Calculating Mean of arrays with different lengths

Question

Is it possible to calculate the mean of multiple arrays, when they may have different lengths? I am using numpy. So let's say I have:

numpy.array([[1, 2, 3, 4, 8],    [3, 4, 5, 6, 0]])
numpy.array([[5, 6, 7, 8, 7, 8], [7, 8, 9, 10, 11, 12]])
numpy.array([[1, 2, 3, 4],       [5, 6, 7, 8]])

Now I want to calculate the mean, but ignoring elements that are 'missing' (Naturally, I can not just append zeros as this would mess up the mean)

Is there a way to do this without iterating through the arrays?

PS. These arrays are all 2-D, but will always have the same amount of coordinates for that array. I.e. the 1st array is 5 and 5, 2nd is 6 and 6, 3rd is 4 and 4.

An example:

np.array([[1, 2],    [3, 4]])
np.array([[1, 2, 3], [3, 4, 5]])
np.array([[7],       [8]])

This must give

(1+1+7)/3  (2+2)/2   3/1
(3+3+8)/3  (4+4)/2   5/1

And graphically:

[1, 2]    [1, 2, 3]    [7]
[3, 4]    [3, 4, 5]    [8]

Now imagine that these 2-D arrays are placed on top of each other with coordinates overlapping contributing to that coordinate's mean.

Answer 1

I often needed this for plotting mean of performance curves with different lengths.

Solved it with simple function (based on answer of @unutbu):

def tolerant_mean(arrs):
    lens = [len(i) for i in arrs]
    arr = np.ma.empty((np.max(lens),len(arrs)))
    arr.mask = True
    for idx, l in enumerate(arrs):
        arr[:len(l),idx] = l
    return arr.mean(axis = -1), arr.std(axis=-1)

y, error = tolerant_mean(list_of_ys_diff_len)
ax.plot(np.arange(len(y))+1, y, color='green')

So applying that function to the list of above-plotted curves yields the following:

Answer 2

numpy.ma.mean allows you to compute the mean of non-masked array elements.
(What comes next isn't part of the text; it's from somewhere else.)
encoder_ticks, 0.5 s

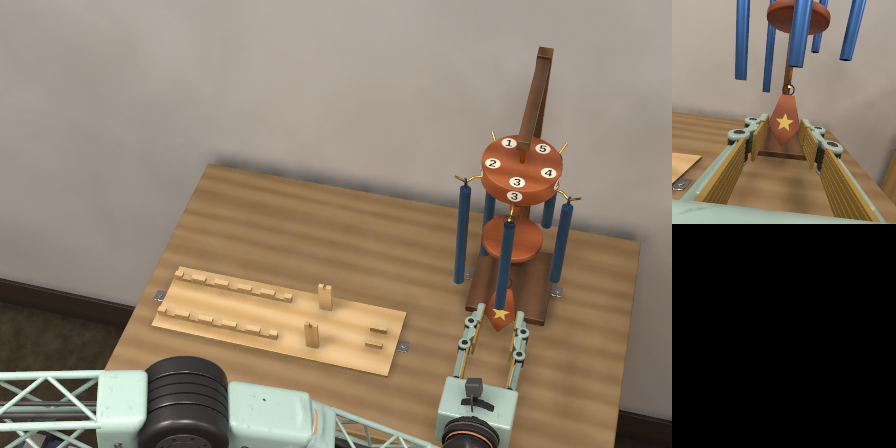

However, to use numpy.ma.mean, you have to first combine your three numpy arrays into one masked array:

import numpy as np
x = np.array([[1, 2], [3, 4]])
y = np.array([[1, 2, 3], [3, 4, 5]])
z = np.array([[7], [8]])

arr = np.ma.empty((2,3,3))
arr.mask = True
arr[:x.shape[0],:x.shape[1],0] = x
arr[:y.shape[0],:y.shape[1],1] = y
arr[:z.shape[0],:z.shape[1],2] = z
print(arr.mean(axis = 2))

yields

[[3.0 2.0 3.0]
 [4.66666666667 4.0 5.0]]

Answer 3

The below function also works by adding columns of arrays of different lengths:

def avgNestedLists(nested_vals):
    """
    Averages a 2-D array and returns a 1-D array of all of the columns
    averaged together, regardless of their dimensions.
    """
    output = []
    maximum = 0
    for lst in nested_vals:
        if len(lst) > maximum:
            maximum = len(lst)
    for index in range(maximum): # Go through each index of longest list
        temp = []
        for lst in nested_vals: # Go through each list
            if index < len(lst): # If not an index error
                temp.append(lst[index])
        output.append(np.nanmean(temp))
    return output

Going off of your first example:

avgNestedLists([[1, 2, 3, 4, 8], [5, 6, 7, 8, 7, 8], [1, 2, 3, 4]])

Outputs:

[2.3333333333333335,
 3.3333333333333335,
 4.333333333333333,
 5.333333333333333,
 7.5,
 8.0]

The reason np.amax(nested_lst) or np.max(nested_lst) was not used in the beginning to find the max value is because it will return an array if the nested lists are of different sizes.

Answer 4

OP, I know you were looking for a non-iterative built-in solution, but the following really only takes 3 lines (2 if you combine transpose and means but then it just gets messy):

arrays = [
    np.array([1,2], [3,4]),
    np.array([1,2,3], [3,4,5]),
    np.array([7], [8])
    ]

mean = lambda x: sum(x)/float(len(x)) 

transpose = [[item[i] for item in arrays] for i in range(len(arrays[0]))]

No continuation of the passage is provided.